Dr. Phil and other tele-psychologists promote fundamental misunderstandings about addiction. Playing out in a type of public psychodrama, the inflicted guest is usually told how the problem is easily solved “if you only . . .” as the ‘all-knowing sage’ offers insight (and often resolution) within a single 60-minute episode. This kind of 'pop psychology' is replete with misinformation about addiction—what it is, its nature, and its treatment. Increased sensitivity to the problem of addiction notwithstanding, the misinformation promoted on such popular television programs as Dr. Phil and Oprah does a considerable disservice to addiction science as well as to the addicts themselves. Much of the misinformation may be promoted out of ignorance but some is motivated by commercial interests. The sad fact is that the pain and misery of addiction ‘sells’ and the turmoil of those affected both directly and indirectly is commonly exploited by the popular media: rating points go up as the tissues come out.

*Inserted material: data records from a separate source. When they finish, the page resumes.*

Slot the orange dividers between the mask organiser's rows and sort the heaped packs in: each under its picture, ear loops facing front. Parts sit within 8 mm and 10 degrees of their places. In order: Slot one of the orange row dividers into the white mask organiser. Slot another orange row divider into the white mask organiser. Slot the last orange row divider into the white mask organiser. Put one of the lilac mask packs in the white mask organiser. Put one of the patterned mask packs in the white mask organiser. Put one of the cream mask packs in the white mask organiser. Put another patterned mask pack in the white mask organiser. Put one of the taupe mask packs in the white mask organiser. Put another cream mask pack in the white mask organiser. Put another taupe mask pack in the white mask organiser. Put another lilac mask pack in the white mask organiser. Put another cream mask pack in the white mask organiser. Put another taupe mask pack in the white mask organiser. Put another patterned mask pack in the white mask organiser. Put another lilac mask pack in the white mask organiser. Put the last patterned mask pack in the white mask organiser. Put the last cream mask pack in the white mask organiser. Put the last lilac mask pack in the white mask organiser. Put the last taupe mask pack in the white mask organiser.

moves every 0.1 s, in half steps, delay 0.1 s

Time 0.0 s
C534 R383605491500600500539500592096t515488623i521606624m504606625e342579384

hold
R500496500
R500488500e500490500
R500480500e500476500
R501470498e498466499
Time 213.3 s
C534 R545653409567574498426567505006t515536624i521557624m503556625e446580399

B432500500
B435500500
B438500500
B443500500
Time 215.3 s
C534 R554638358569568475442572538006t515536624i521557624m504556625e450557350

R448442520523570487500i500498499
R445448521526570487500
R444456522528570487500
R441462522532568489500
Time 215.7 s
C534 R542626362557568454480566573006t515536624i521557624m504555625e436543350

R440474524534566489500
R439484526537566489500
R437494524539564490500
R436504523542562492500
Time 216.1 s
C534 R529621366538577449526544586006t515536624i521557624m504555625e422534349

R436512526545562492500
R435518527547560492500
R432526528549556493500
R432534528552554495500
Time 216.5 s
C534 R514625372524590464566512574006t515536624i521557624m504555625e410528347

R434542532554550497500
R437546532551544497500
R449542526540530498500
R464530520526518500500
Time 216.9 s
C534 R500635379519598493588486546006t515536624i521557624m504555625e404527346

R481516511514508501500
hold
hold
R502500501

Addiction technology transfer attempts to narrow the gap between what is known from the science of addiction and what is commonly practiced in the clinic, promoted on talks shows, and believed by laymen in general. A primary mission of the ASNet is to help narrow this gap through its addiction technology transfer initiative. Indeed, this ‘thread’ is part of that effort. Other efforts include the Addiction Science Network website, university courses, and public lectures. And although this work may seem to have a small impact against the rising tide of tele-psychologists exploiting addiction for rating points, “it’s better to light a single candle than to curse the darkness.” So here’s a flicker of a flame which hopefully contributes to the work of others slowly narrowing the gap between knowledge and ignorance.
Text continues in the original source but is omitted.